On December 31, 2025, he was named to Canada's roster to compete at the 2026 Winter Olympics.

==Career statistics==
===Regular season and playoffs===
| | | Regular season | | Playoffs | | | | | | | | |
| Season | Team | League | GP | G | A | Pts | PIM | GP | G | A | Pts | PIM |
| 2014–15 | Whitecourt Wolverines | AJHL | 6 | 1 | 1 | 2 | 0 | 4 | 0 | 1 | 1 | 0 |
| 2015–16 | Whitecourt Wolverines | AJHL | 3 | 1 | 2 | 3 | 2 | — | — | — | — | — |
| 2015–16 | Red Deer Rebels | WHL | 72 | 13 | 34 | 47 | 46 | 17 | 1 | 9 | 10 | 18 |
| 2016–17 | Red Deer Rebels | WHL | 65 | 31 | 40 | 71 | 85 | 7 | 7 | 1 | 8 | 10 |
| 2017–18 | Red Deer Rebels | WHL | 56 | 18 | 41 | 59 | 45 | 5 | 5 | 1 | 6 | 16 |
| 2018–19 | Red Deer Rebels | WHL | 66 | 41 | 61 | 102 | 80 | 4 | 4 | 2 | 6 | 8 |
| 2018–19 | Rockford IceHogs | AHL | 8 | 0 | 1 | 1 | 2 | — | — | — | — | — |
| 2019–20 | Rockford IceHogs | AHL | 59 | 19 | 12 | 31 | 39 | — | — | — | — | — |
| 2019–20 | Chicago Blackhawks | NHL | 1 | 0 | 0 | 0 | 0 | — | — | — | — | — |
| 2020–21 | HC Thurgau | SL | 14 | 8 | 7 | 15 | 8 | — | — | — | — | — |
| 2020–21 | Chicago Blackhawks | NHL | 52 | 9 | 15 | 24 | 11 | — | — | — | — | — |
| 2021–22 | Chicago Blackhawks | NHL | 55 | 21 | 16 | 37 | 23 | — | — | — | — | — |
| 2021–22 | Tampa Bay Lightning | NHL | 22 | 4 | 3 | 7 | 8 | 23 | 2 | 4 | 6 | 25 |
| 2022–23 | Tampa Bay Lightning | NHL | 81 | 30 | 34 | 64 | 54 | 6 | 1 | 4 | 5 | 0 |
| 2023–24 | Tampa Bay Lightning | NHL | 82 | 26 | 49 | 75 | 79 | 5 | 3 | 2 | 5 | 2 |
| 2024–25 | Tampa Bay Lightning | NHL | 82 | 35 | 55 | 90 | 58 | 3 | 0 | 0 | 0 | 5 |
| 2025–26 | Tampa Bay Lightning | NHL | 71 | 36 | 38 | 74 | 58 | 7 | 6 | 2 | 8 | 13 |
| NHL totals | 446 | 161 | 210 | 371 | 291 | 44 | 12 | 12 | 24 | 45 | | |

===International===
| Year | Team | Event | Result | | GP | G | A | Pts | PIM |
| 2021 | Canada | WC | 1 | 10 | 0 | 0 | 0 | 0 |
| 2024 | Canada | WC | 4th | 10 | 3 | 4 | 7 | 2 |
| 2025 | Canada | 4NF | 1 | 4 | 0 | 1 | 1 | 5 |
| 2026 | Canada | OG | 2 | 6 | 1 | 0 | 1 | 0 |
| Senior totals | 30 | 4 | 5 | 9 | 7 | | | |

==Awards and honours==

| Award | Year | Ref |
Juniors
| AMHL Second All-Star team | 2015 |  |
| WHL (East) Second All-Star team | 2019 |  |
NHL
| NHL Second All-Star Team | 2025 |  |

==Records==
Brandon Hagel currently holds the following NHL records:
- Most goals in a single season without scoring a power play goal (32 goals)
- Most assists in the first period of a game (4 assists)
- Fastest goal to start an outdoor game (11 seconds)

==Personal life==
Hagel was born in Saskatoon, Saskatchewan, but was raised in Morinville, Alberta.

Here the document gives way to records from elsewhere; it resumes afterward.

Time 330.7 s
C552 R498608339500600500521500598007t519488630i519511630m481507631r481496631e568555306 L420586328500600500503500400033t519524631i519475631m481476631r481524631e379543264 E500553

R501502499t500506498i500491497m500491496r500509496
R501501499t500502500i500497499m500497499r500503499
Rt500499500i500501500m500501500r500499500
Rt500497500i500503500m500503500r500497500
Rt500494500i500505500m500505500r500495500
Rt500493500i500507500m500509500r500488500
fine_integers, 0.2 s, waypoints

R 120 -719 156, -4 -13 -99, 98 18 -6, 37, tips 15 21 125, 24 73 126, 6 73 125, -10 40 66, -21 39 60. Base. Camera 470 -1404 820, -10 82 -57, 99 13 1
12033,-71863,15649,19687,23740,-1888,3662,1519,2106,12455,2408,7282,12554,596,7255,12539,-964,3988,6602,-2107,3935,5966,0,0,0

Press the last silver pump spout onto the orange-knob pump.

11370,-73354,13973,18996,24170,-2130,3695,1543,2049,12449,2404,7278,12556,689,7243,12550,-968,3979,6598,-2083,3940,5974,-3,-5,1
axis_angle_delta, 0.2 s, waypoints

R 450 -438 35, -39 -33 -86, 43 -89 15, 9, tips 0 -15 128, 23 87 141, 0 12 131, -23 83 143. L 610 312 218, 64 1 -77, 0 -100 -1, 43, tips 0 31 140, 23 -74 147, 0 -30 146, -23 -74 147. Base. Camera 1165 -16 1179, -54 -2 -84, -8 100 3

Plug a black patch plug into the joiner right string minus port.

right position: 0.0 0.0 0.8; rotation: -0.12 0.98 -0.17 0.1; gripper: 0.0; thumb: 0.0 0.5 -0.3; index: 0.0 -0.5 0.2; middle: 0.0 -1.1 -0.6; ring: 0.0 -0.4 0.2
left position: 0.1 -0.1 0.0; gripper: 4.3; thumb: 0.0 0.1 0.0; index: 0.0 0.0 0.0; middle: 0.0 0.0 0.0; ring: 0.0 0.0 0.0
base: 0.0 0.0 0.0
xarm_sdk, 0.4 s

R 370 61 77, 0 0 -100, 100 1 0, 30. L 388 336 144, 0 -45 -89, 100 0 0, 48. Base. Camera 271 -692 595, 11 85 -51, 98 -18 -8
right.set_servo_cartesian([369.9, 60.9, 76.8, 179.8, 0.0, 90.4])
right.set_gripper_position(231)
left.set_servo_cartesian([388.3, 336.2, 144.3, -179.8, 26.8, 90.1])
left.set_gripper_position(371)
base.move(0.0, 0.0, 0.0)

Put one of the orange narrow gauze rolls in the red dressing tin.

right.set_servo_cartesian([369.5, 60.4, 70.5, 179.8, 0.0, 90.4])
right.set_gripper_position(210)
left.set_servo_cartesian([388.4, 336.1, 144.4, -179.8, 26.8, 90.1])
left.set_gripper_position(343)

He grew up idolizing Alexander Ovechkin, even decorating his childhood bedroom with an Ovechkin theme. His father was a sales manager in the roofing industry and his mother worked in insurance. He has two siblings, a brother, Tyler, and a sister, Chelsea. During his junior hockey career, Hagel considered stepping away from professional hockey. At the start of the 2018 Junior A season, he planned to pursue a college education and become a teacher if he did not receive an NHL contract by December of that year. He had already registered for classes when, in October 2018, he signed with the Chicago Blackhawks, marking the beginning of his professional hockey career.

Hagel is an advocate for mental health awareness, having lost three family members to suicide since 2017. Since joining the Tampa Bay Lightning, he has been an active participant in the NHL's Hockey Talks initiative.